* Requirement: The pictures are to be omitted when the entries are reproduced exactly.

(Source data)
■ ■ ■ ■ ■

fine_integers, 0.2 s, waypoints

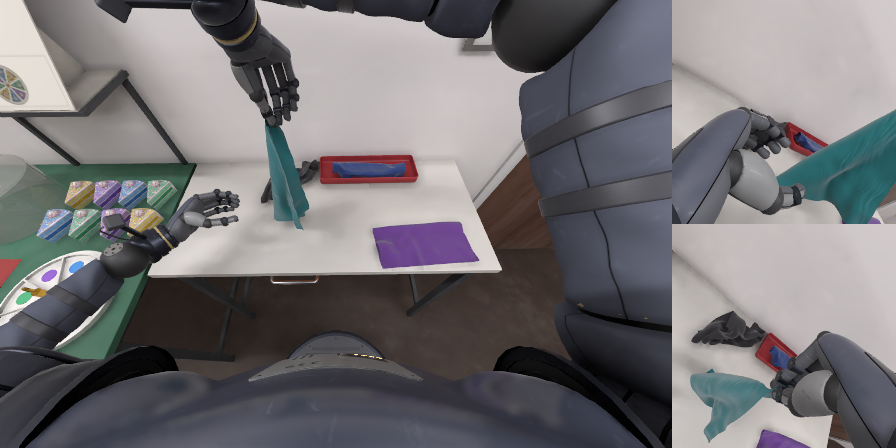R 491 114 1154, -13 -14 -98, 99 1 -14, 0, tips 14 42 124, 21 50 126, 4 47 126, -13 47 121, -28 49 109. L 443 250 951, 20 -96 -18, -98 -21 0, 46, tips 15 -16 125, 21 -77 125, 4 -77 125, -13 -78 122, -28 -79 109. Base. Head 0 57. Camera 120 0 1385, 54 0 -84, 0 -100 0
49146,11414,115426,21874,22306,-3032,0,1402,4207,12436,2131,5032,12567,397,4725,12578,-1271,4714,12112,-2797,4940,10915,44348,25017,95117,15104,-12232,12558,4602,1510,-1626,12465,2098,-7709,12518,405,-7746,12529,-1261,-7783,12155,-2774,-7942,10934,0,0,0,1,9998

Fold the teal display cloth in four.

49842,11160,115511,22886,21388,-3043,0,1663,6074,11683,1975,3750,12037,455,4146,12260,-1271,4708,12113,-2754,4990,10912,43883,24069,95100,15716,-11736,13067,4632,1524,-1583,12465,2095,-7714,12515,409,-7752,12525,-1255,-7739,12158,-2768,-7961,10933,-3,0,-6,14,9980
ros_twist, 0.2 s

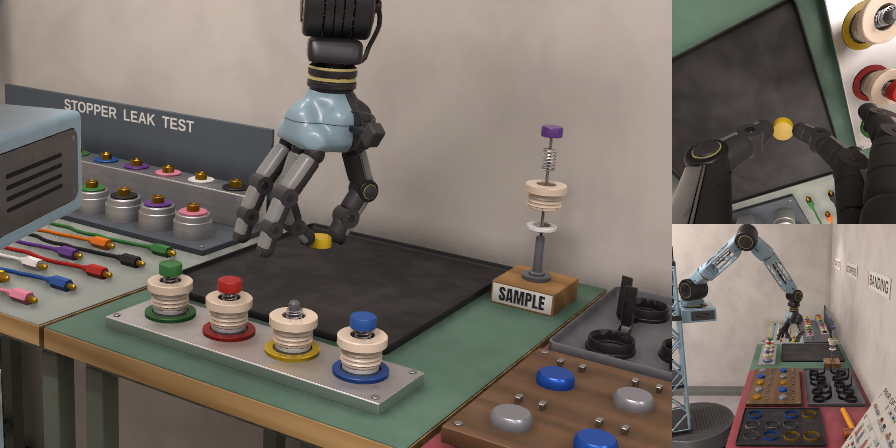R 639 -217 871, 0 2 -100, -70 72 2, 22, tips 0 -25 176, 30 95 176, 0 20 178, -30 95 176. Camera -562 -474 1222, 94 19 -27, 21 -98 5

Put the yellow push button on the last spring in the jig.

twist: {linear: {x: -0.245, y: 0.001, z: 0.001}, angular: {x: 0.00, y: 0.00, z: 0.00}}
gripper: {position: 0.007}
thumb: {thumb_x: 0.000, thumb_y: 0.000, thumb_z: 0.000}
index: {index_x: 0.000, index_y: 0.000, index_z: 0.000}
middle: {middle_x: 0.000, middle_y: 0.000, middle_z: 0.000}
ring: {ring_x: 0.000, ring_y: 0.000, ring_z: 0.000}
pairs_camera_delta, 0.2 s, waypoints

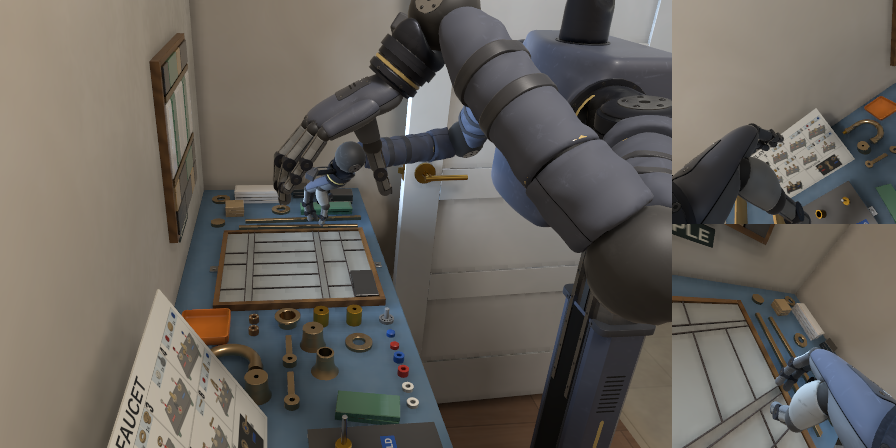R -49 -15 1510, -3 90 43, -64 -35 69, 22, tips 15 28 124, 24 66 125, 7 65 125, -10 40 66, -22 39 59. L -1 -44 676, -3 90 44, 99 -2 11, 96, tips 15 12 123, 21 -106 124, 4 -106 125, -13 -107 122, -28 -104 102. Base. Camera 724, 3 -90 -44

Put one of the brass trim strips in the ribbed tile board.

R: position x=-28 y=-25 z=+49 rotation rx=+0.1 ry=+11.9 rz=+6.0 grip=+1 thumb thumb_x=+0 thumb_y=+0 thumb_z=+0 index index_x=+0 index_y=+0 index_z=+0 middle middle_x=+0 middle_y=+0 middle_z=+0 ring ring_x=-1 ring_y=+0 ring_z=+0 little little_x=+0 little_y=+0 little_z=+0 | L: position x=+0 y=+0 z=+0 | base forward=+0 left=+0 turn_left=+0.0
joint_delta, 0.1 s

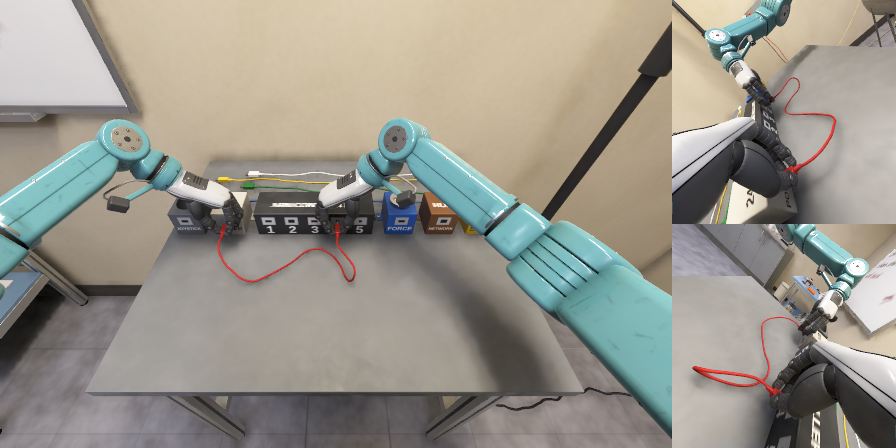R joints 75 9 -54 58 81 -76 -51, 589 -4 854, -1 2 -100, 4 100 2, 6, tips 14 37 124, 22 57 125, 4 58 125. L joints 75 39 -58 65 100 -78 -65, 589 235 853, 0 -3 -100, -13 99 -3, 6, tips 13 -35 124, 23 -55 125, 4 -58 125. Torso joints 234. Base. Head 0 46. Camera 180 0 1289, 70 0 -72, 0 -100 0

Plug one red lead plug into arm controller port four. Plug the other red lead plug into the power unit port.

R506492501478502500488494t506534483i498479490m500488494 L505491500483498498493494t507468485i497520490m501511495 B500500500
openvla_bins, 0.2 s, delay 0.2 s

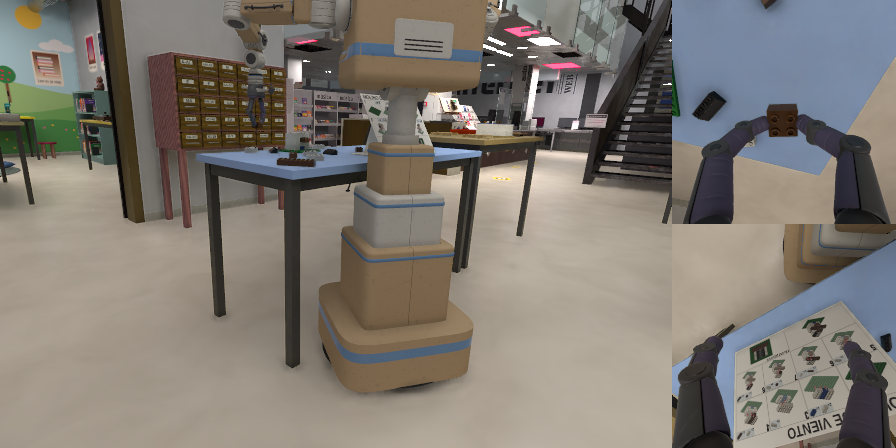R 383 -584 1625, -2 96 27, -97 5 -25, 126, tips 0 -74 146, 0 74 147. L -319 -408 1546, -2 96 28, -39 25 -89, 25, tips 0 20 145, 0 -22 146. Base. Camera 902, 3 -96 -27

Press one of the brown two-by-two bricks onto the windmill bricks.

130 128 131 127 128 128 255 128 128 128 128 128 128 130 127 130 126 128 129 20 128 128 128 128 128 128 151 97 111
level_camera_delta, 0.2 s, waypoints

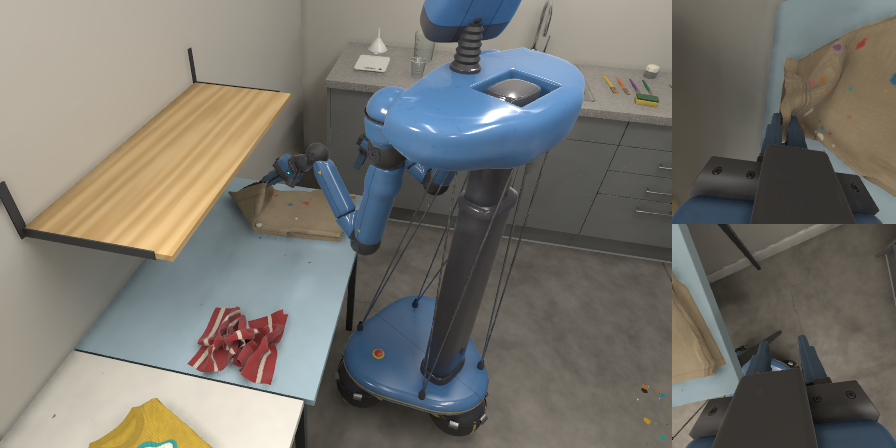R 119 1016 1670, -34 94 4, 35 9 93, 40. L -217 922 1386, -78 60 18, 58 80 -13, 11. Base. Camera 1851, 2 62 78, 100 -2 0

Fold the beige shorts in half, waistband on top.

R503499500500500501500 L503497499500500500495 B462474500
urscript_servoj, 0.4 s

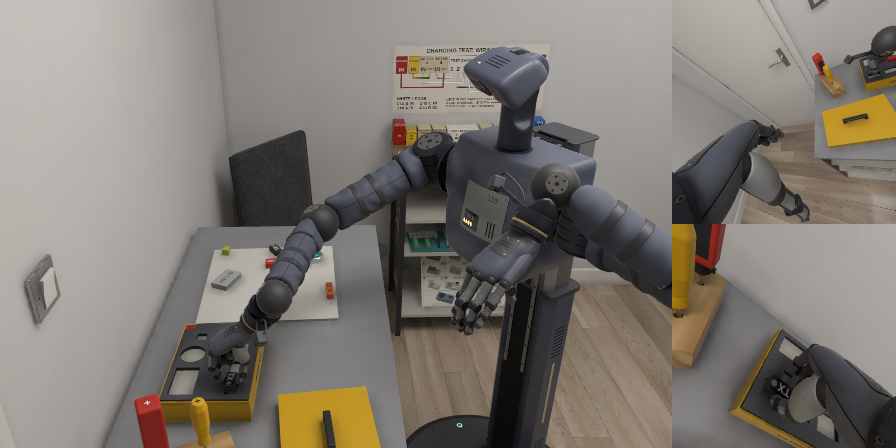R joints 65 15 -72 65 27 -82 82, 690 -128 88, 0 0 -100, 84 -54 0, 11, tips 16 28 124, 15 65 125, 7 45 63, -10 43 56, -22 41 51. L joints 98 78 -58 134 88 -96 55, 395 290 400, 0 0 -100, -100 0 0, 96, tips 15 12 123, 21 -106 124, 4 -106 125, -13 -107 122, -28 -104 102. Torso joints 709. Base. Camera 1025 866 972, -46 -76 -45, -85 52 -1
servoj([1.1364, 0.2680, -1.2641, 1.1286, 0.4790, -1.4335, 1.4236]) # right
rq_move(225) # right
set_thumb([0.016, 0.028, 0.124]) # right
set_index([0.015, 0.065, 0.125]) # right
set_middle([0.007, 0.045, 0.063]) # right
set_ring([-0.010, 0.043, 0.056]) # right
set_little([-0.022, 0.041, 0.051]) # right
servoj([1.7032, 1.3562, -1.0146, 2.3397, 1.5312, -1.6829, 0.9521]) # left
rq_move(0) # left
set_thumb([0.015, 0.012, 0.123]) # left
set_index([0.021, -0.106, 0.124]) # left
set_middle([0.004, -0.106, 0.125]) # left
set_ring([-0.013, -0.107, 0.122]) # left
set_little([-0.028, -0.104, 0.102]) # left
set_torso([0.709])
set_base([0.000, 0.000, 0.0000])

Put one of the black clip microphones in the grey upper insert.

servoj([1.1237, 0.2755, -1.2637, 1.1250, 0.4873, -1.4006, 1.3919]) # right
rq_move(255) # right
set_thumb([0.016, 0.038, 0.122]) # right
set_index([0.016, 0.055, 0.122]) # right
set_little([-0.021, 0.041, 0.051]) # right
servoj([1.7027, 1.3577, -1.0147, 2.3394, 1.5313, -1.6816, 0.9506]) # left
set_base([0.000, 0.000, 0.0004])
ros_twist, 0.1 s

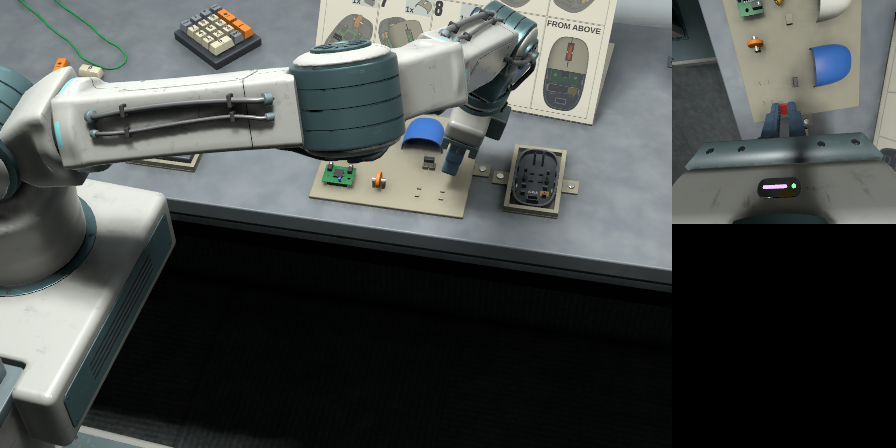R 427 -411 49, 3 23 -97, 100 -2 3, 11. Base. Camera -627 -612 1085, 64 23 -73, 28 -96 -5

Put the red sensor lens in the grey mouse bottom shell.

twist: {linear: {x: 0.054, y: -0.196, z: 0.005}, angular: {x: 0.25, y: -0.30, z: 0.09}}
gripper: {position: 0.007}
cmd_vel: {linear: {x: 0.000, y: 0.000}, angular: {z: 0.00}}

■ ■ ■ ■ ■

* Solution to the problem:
fine_integers, 0.2 s, waypoints

R 491 114 1154, -13 -14 -98, 99 1 -14, 0, tips 14 42 124, 21 50 126, 4 47 126, -13 47 121, -28 49 109. L 443 250 951, 20 -96 -18, -98 -21 0, 46, tips 15 -16 125, 21 -77 125, 4 -77 125, -13 -78 122, -28 -79 109. Base. Head 0 57. Camera 120 0 1385, 54 0 -84, 0 -100 0
49146,11414,115426,21874,22306,-3032,0,1402,4207,12436,2131,5032,12567,397,4725,12578,-1271,4714,12112,-2797,4940,10915,44348,25017,95117,15104,-12232,12558,4602,1510,-1626,12465,2098,-7709,12518,405,-7746,12529,-1261,-7783,12155,-2774,-7942,10934,0,0,0,1,9998

Fold the teal display cloth in four.

49842,11160,115511,22886,21388,-3043,0,1663,6074,11683,1975,3750,12037,455,4146,12260,-1271,4708,12113,-2754,4990,10912,43883,24069,95100,15716,-11736,13067,4632,1524,-1583,12465,2095,-7714,12515,409,-7752,12525,-1255,-7739,12158,-2768,-7961,10933,-3,0,-6,14,9980
ros_twist, 0.2 s

R 639 -217 871, 0 2 -100, -70 72 2, 22, tips 0 -25 176, 30 95 176, 0 20 178, -30 95 176. Camera -562 -474 1222, 94 19 -27, 21 -98 5

Put the yellow push button on the last spring in the jig.

twist: {linear: {x: -0.245, y: 0.001, z: 0.001}, angular: {x: 0.00, y: 0.00, z: 0.00}}
gripper: {position: 0.007}
thumb: {thumb_x: 0.000, thumb_y: 0.000, thumb_z: 0.000}
index: {index_x: 0.000, index_y: 0.000, index_z: 0.000}
middle: {middle_x: 0.000, middle_y: 0.000, middle_z: 0.000}
ring: {ring_x: 0.000, ring_y: 0.000, ring_z: 0.000}
pairs_camera_delta, 0.2 s, waypoints

R -49 -15 1510, -3 90 43, -64 -35 69, 22, tips 15 28 124, 24 66 125, 7 65 125, -10 40 66, -22 39 59. L -1 -44 676, -3 90 44, 99 -2 11, 96, tips 15 12 123, 21 -106 124, 4 -106 125, -13 -107 122, -28 -104 102. Base. Camera 724, 3 -90 -44

Put one of the brass trim strips in the ribbed tile board.

R: position x=-28 y=-25 z=+49 rotation rx=+0.1 ry=+11.9 rz=+6.0 grip=+1 thumb thumb_x=+0 thumb_y=+0 thumb_z=+0 index index_x=+0 index_y=+0 index_z=+0 middle middle_x=+0 middle_y=+0 middle_z=+0 ring ring_x=-1 ring_y=+0 ring_z=+0 little little_x=+0 little_y=+0 little_z=+0 | L: position x=+0 y=+0 z=+0 | base forward=+0 left=+0 turn_left=+0.0
joint_delta, 0.1 s

R joints 75 9 -54 58 81 -76 -51, 589 -4 854, -1 2 -100, 4 100 2, 6, tips 14 37 124, 22 57 125, 4 58 125. L joints 75 39 -58 65 100 -78 -65, 589 235 853, 0 -3 -100, -13 99 -3, 6, tips 13 -35 124, 23 -55 125, 4 -58 125. Torso joints 234. Base. Head 0 46. Camera 180 0 1289, 70 0 -72, 0 -100 0

Plug one red lead plug into arm controller port four. Plug the other red lead plug into the power unit port.

R506492501478502500488494t506534483i498479490m500488494 L505491500483498498493494t507468485i497520490m501511495 B500500500
openvla_bins, 0.2 s, delay 0.2 s

R 383 -584 1625, -2 96 27, -97 5 -25, 126, tips 0 -74 146, 0 74 147. L -319 -408 1546, -2 96 28, -39 25 -89, 25, tips 0 20 145, 0 -22 146. Base. Camera 902, 3 -96 -27

Press one of the brown two-by-two bricks onto the windmill bricks.

130 128 131 127 128 128 255 128 128 128 128 128 128 130 127 130 126 128 129 20 128 128 128 128 128 128 151 97 111
level_camera_delta, 0.2 s, waypoints

R 119 1016 1670, -34 94 4, 35 9 93, 40. L -217 922 1386, -78 60 18, 58 80 -13, 11. Base. Camera 1851, 2 62 78, 100 -2 0

Fold the beige shorts in half, waistband on top.

R503499500500500501500 L503497499500500500495 B462474500
urscript_servoj, 0.4 s

R joints 65 15 -72 65 27 -82 82, 690 -128 88, 0 0 -100, 84 -54 0, 11, tips 16 28 124, 15 65 125, 7 45 63, -10 43 56, -22 41 51. L joints 98 78 -58 134 88 -96 55, 395 290 400, 0 0 -100, -100 0 0, 96, tips 15 12 123, 21 -106 124, 4 -106 125, -13 -107 122, -28 -104 102. Torso joints 709. Base. Camera 1025 866 972, -46 -76 -45, -85 52 -1
servoj([1.1364, 0.2680, -1.2641, 1.1286, 0.4790, -1.4335, 1.4236]) # right
rq_move(225) # right
set_thumb([0.016, 0.028, 0.124]) # right
set_index([0.015, 0.065, 0.125]) # right
set_middle([0.007, 0.045, 0.063]) # right
set_ring([-0.010, 0.043, 0.056]) # right
set_little([-0.022, 0.041, 0.051]) # right
servoj([1.7032, 1.3562, -1.0146, 2.3397, 1.5312, -1.6829, 0.9521]) # left
rq_move(0) # left
set_thumb([0.015, 0.012, 0.123]) # left
set_index([0.021, -0.106, 0.124]) # left
set_middle([0.004, -0.106, 0.125]) # left
set_ring([-0.013, -0.107, 0.122]) # left
set_little([-0.028, -0.104, 0.102]) # left
set_torso([0.709])
set_base([0.000, 0.000, 0.0000])

Put one of the black clip microphones in the grey upper insert.

servoj([1.1237, 0.2755, -1.2637, 1.1250, 0.4873, -1.4006, 1.3919]) # right
rq_move(255) # right
set_thumb([0.016, 0.038, 0.122]) # right
set_index([0.016, 0.055, 0.122]) # right
set_little([-0.021, 0.041, 0.051]) # right
servoj([1.7027, 1.3577, -1.0147, 2.3394, 1.5313, -1.6816, 0.9506]) # left
set_base([0.000, 0.000, 0.0004])
ros_twist, 0.1 s

R 427 -411 49, 3 23 -97, 100 -2 3, 11. Base. Camera -627 -612 1085, 64 23 -73, 28 -96 -5

Put the red sensor lens in the grey mouse bottom shell.

twist: {linear: {x: 0.054, y: -0.196, z: 0.005}, angular: {x: 0.25, y: -0.30, z: 0.09}}
gripper: {position: 0.007}
cmd_vel: {linear: {x: 0.000, y: 0.000}, angular: {z: 0.00}}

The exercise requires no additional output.